8. AEGIS: A leading player in customer care and acquisition for over thirty years, Aegis has numerable Fortune 500 clients to whom it provides immeasurable support by way of customer interaction, back office and other routine business processes. Aegis has been recognized as eighth among the top 15 BPO exporters for 2008-09 by Nasscom. It operates out of 40 locations spread across the globe with complete support from a 39,000-strong staff strength. Its headquarters are based in Mumbai.

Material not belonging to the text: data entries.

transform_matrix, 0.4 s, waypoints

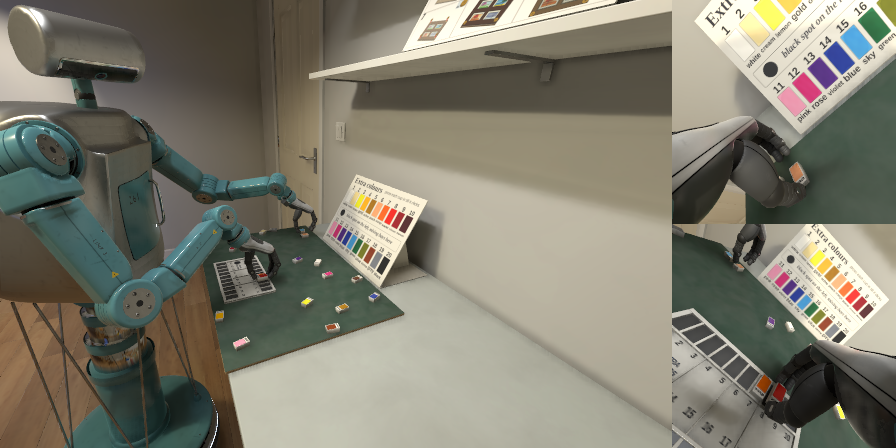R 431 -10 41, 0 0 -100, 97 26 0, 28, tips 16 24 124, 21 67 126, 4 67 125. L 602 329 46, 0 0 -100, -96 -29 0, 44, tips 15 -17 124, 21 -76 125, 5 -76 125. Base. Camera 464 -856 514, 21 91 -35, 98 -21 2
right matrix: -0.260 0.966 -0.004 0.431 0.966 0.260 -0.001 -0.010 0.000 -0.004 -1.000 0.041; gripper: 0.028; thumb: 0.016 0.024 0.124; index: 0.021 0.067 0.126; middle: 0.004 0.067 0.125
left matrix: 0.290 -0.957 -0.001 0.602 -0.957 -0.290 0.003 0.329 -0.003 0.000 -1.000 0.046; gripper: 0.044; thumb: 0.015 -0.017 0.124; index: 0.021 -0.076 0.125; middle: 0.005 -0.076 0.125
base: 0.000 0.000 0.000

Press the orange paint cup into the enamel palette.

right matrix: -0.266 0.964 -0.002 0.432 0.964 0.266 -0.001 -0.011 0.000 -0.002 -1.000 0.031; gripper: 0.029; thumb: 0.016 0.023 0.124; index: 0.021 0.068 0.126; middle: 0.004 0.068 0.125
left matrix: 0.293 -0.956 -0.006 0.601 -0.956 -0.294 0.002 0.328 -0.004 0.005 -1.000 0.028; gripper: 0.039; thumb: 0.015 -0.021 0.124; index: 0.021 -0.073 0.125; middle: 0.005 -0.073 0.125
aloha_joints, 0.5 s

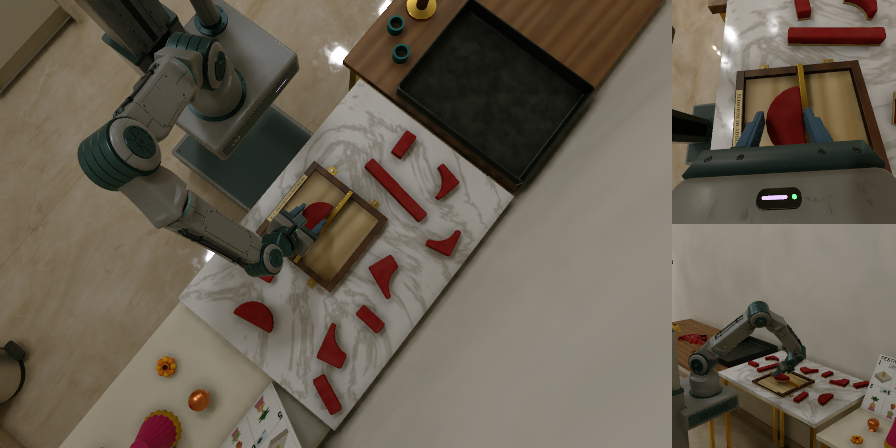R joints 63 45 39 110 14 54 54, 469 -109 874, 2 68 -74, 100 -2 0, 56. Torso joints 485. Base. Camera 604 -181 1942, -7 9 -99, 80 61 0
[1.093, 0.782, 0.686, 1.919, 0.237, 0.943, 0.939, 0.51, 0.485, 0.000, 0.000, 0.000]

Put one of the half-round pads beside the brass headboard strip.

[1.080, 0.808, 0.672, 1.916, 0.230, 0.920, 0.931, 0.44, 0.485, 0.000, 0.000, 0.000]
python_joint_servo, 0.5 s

Essar Global Limited, its parent company, is an $18 billion group well established in 130 countries. 9. Infosys Technologies: Infosys Technologies set up Infosys BPO in April 2002 as its business process outsourcing subsidiary. With a focus on integrated end-to-end outsourcing through lesser costs, Infosys BPO holds high ranking among the top BPO companies of India. It clocked revenues of $250 million for fiscal year 2007-08 and has its operation centres in Mexico, Bangkok, India, Poland, China, the Philippines, among others. Backed by over 16,295 employees, Infosys BPO Ltd. is bound to stay put in the slot for top 10 BPOs in India for many years to come. 10. HCL BPO: Founded in 2001, HCL BPO is a subsidiary of HCL Technologies Ltd. It offers services in various realms of operations such as customer relationship management, finance and accounting services, supply chain management, knowledge and legal services to diverse industries including retail, telecom, media, insurance, and publishing and entertainment sectors. Even before the IT industry had recognized the potential and opportunity in the BPO sector, HCL was one of the first IT companies to penetrate into this area. Financial year 2008 witnessed a revenue generation of about $232.15 million by this fast emerging BPO.

Analysis
International business machine & Hewlett Packard are such companies which gives more emphasis on outsourcing. They contracted their business function to external provider, which commonly done in home. Companies are doing the contractual agreement which involve the payments and exchange of the service. In companies there is physical distance between higher level management and floor employees so to minimize the distance and for direct feedback, the new communication methods are taken like instant messaging, issue tracking system and time tracking software which helps in direct cost estimation and bring transparency in business functions via outsourcing. By outsourcing company can know the satisfaction level of the customer which keeps unbiased view of the quality. For outsourcing the services the language should be understandable for the client as for as company so the call centers are operated by the many companies to understand the need of the clients. It breaks the geographic barriers and avoids the misunderstanding and miscommunication. Outsourcing reduces the communication

gap between companies and the clients. In outsourcing once the people transferred for outsource then there is no changes in desk takes place but the legal level changes. The employees are not directly responsible for organization so because of the legal issues and compliances, security addresses in the better way. For this type of outsourcing, requires specialist third party advisor. The outsourcer may be replaced any point of time so many employees are against this because of job displacement.